In practical terms, clinicians considering this combination should engage in shared decision-making with patients. This process should include a transparent discussion of the current level of evidence, the uncertainty regarding added efficacy compared with monotherapy, and the potential financial implications. Patients who express a clear interest in trying the combination and who can realistically sustain the associated costs may be appropriate candidates, particularly when migraine-related disability remains high despite optimised monotherapy. Close monitoring is advisable.

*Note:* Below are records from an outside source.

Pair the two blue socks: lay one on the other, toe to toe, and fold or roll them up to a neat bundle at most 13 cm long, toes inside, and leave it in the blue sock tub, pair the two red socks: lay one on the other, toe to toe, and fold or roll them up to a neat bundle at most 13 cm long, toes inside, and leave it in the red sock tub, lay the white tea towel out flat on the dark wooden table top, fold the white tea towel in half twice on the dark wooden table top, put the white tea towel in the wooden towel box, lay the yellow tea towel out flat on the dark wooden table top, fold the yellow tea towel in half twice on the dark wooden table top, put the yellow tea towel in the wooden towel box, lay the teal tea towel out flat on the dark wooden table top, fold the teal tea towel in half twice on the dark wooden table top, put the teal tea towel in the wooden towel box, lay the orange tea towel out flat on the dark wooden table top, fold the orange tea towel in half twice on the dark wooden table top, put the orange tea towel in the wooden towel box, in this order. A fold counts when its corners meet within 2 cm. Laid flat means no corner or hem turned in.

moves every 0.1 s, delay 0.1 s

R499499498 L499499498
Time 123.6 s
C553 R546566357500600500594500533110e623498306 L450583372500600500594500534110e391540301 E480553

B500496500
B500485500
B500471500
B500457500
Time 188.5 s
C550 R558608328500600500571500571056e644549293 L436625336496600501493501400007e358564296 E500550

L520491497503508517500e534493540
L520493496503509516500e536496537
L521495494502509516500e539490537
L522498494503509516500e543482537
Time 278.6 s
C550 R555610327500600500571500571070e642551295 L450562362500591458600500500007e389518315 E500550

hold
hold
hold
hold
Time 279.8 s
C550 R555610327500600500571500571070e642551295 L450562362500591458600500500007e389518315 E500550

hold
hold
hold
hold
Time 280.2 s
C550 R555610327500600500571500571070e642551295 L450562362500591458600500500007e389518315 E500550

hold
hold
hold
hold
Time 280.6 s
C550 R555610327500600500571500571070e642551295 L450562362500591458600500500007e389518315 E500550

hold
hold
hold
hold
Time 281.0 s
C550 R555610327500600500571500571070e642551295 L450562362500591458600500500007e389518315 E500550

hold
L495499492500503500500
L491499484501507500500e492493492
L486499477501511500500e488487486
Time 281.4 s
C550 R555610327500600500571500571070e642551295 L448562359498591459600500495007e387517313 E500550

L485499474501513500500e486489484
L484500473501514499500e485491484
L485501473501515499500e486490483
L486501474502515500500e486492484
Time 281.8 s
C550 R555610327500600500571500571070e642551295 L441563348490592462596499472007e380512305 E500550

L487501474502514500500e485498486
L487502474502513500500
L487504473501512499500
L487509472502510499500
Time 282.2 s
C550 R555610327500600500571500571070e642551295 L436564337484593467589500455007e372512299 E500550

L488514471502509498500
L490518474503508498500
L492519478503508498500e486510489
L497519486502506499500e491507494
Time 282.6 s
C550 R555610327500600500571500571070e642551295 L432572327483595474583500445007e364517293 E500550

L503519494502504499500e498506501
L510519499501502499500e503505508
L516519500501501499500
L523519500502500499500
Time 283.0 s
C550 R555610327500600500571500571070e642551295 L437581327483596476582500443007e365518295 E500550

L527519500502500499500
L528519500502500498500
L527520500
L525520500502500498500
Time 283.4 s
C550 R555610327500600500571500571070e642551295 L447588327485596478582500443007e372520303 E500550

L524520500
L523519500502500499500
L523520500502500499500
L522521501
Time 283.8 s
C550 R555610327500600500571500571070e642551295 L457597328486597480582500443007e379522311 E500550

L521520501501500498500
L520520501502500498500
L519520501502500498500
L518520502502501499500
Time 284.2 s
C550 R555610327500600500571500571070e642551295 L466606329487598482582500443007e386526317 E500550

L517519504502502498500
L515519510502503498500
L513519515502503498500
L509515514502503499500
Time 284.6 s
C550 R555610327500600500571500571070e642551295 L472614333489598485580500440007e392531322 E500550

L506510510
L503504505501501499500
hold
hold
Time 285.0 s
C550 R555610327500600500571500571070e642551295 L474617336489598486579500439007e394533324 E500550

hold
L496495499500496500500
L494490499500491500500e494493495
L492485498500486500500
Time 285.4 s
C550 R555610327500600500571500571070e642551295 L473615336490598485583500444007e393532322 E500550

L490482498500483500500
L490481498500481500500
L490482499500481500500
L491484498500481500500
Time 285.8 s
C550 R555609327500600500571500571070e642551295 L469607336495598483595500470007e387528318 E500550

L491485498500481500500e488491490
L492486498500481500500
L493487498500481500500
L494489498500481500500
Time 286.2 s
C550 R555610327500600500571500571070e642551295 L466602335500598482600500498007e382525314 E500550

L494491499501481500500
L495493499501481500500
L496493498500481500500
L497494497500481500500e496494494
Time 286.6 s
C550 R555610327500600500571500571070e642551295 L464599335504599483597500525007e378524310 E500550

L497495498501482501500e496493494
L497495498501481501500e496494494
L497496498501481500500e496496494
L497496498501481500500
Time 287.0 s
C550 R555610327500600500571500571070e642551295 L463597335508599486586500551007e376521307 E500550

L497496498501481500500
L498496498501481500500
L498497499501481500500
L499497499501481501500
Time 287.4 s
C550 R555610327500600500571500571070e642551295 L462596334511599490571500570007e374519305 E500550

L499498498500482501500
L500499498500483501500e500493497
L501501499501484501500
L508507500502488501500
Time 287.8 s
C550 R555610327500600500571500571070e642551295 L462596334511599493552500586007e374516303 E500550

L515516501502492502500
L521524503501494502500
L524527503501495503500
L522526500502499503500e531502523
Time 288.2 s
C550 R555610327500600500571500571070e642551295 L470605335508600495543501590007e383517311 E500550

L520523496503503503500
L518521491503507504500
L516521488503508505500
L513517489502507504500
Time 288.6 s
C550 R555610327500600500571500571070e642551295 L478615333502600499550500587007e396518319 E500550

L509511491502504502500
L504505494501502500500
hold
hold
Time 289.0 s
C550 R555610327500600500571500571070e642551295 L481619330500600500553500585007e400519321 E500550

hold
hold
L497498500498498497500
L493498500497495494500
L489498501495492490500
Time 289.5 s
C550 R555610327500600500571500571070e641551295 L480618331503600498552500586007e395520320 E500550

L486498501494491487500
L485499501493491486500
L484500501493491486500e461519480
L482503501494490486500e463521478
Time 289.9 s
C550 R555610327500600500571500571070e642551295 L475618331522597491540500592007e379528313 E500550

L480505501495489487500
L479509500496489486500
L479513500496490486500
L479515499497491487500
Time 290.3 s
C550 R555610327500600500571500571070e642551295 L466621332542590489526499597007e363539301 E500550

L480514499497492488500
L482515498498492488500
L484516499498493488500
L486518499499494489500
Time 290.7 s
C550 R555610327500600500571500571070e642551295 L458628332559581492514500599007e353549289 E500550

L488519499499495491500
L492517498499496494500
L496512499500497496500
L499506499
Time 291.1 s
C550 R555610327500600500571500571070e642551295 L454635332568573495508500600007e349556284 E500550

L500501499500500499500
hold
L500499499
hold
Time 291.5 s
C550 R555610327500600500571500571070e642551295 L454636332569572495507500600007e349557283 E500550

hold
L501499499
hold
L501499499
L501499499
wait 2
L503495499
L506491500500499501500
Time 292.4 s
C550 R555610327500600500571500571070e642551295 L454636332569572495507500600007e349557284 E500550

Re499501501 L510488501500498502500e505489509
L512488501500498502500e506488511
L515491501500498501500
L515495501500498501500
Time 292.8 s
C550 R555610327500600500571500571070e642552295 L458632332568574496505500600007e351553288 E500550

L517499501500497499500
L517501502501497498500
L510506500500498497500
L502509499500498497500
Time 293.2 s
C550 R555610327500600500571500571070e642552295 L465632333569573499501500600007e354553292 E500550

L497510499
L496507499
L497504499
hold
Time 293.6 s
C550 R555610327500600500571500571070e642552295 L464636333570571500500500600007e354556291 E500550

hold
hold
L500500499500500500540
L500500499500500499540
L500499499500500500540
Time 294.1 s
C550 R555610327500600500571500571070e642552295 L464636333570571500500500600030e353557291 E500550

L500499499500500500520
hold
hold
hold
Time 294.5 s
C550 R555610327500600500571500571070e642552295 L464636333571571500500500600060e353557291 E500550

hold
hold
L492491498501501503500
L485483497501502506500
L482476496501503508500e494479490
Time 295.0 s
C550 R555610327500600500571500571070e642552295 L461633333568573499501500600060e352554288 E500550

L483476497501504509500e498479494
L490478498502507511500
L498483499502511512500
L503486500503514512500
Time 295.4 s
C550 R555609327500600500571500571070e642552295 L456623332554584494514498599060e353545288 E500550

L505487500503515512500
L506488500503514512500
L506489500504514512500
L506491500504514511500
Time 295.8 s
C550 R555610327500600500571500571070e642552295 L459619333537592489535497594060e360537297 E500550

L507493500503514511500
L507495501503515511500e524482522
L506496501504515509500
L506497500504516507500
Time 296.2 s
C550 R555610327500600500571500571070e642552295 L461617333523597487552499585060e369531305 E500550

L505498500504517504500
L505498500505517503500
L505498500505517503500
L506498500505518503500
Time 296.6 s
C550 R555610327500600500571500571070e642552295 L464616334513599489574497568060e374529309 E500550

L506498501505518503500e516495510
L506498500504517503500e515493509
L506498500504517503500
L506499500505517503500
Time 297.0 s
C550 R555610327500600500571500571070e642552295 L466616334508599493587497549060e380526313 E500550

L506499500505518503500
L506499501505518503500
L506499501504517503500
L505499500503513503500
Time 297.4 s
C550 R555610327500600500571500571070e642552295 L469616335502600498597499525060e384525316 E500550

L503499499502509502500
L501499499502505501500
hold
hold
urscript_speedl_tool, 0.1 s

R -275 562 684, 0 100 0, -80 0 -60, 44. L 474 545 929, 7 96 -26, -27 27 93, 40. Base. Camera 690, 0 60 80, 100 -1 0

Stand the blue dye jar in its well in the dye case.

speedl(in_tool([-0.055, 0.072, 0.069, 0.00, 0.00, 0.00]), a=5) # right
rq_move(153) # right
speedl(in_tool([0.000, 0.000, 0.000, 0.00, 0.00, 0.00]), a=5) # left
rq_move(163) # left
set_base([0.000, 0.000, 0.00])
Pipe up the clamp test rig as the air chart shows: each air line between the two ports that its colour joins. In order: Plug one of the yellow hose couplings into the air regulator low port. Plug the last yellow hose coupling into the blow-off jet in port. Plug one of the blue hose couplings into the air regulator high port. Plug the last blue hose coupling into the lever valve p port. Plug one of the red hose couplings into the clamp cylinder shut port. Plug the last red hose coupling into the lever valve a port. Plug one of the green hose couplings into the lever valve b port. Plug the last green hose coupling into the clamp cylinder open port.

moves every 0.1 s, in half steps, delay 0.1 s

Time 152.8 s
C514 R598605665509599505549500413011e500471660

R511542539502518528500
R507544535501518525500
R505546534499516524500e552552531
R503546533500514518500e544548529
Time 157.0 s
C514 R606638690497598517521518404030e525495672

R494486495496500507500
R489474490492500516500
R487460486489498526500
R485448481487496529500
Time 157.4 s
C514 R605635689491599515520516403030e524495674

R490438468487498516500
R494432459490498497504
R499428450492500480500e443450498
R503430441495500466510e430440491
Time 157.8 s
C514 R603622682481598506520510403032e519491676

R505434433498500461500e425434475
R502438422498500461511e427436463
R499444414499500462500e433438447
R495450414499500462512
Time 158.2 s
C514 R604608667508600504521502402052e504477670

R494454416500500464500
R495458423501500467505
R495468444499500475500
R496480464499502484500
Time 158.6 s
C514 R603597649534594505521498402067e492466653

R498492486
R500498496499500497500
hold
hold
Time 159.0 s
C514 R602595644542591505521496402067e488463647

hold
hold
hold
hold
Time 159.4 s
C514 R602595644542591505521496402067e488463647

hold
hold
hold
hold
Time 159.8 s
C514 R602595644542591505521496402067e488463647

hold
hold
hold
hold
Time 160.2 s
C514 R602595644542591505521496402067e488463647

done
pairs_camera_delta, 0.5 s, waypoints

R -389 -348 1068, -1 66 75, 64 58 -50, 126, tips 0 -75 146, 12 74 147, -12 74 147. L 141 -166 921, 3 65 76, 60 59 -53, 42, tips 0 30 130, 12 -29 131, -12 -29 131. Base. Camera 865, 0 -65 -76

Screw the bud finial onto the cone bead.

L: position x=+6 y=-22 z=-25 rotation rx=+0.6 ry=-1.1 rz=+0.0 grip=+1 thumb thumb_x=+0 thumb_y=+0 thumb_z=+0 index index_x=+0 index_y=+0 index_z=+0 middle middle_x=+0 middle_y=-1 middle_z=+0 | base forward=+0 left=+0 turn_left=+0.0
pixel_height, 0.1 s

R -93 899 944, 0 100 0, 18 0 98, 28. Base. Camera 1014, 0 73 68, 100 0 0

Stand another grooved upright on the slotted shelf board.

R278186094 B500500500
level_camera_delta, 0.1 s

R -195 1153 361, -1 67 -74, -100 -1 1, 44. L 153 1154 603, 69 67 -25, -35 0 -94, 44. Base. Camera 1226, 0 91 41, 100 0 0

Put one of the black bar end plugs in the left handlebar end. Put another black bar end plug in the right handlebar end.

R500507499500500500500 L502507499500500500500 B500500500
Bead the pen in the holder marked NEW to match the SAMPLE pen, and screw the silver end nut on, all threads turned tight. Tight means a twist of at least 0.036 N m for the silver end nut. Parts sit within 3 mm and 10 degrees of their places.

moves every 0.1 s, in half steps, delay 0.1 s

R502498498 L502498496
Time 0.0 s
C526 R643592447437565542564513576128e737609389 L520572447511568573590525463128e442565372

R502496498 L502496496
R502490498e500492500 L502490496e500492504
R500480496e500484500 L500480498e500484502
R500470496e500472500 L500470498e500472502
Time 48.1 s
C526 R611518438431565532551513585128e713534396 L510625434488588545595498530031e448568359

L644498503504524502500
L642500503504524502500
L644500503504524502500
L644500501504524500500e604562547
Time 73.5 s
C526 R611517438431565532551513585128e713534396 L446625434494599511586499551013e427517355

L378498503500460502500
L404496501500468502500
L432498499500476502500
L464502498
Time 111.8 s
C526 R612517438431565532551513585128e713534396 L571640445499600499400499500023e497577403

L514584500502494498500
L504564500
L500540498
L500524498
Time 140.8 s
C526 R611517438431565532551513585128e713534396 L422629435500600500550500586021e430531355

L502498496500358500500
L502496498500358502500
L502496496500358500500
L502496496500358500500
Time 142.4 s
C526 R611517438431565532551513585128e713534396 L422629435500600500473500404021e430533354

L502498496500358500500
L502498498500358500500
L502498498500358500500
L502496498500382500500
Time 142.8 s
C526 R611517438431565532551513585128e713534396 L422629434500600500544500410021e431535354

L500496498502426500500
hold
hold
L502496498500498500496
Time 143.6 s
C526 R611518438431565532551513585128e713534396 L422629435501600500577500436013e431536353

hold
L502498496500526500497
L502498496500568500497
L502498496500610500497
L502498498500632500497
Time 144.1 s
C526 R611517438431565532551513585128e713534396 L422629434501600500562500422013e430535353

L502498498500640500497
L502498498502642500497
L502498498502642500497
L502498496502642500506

Given the lack of controlled data, clinicians should define clear treatment goals and timeframes for reassessment, discontinuing one component if meaningful additional benefit is not observed. This pragmatic approach may help balance potential clinical gains against economic and therapeutic burden. Future well-designed clinical studies are needed to clarify which patients are most likely to benefit and to establish the true added value of this combination in routine clinical practice. Until then, its use should remain individualised, evidence-aware and grounded in shared decision-making.

 

References

 

1. Zobdeh F, Ben Kraiem A, Attwood MM et al. Pharmacological treatment of migraine: Drug classes, mechanisms of action, clinical trials and new treatments. Br J Pharmacol. 2021;178(23):4588-4607.
2. Pellesi L, Garcia-Azorin D, Rubio-Beltrán E et al. Combining treatments for migraine prophylaxis: the state-of-the-art. J Headache Pain. 2024;25(1):214.
3. Pellesi L, Do TP, Ashina H et al. Dual therapy with anti-CGRP monoclonal antibodies and botulinum toxin for migraine prevention: is there a rationale? 2020;60(6):1056-1065.
4. Pellesi L. Combining onabotulinumtoxin A with a CGRP antagonist for chronic migraine prophylaxis: where do we stand? Front Pain Res (Lausanne). 2023;4:1292994.
5. National Institutes of Health. The Nordic chronic migraine trial of CGRP monoclonal antibody and Onabotulinumtoxin A dual therapy compared to CGRP mAbs monotherapy (NorMig).
6. Schwedt TJ, Lee J, Knievel K et al. Real-world persistence and costs among patients with chronic migraine treated with onabotulinumtoxinA or calcitonin gene-related peptide monoclonal antibodies. J Manag Care Spec Pharm. 2023;29(10):1119-1128.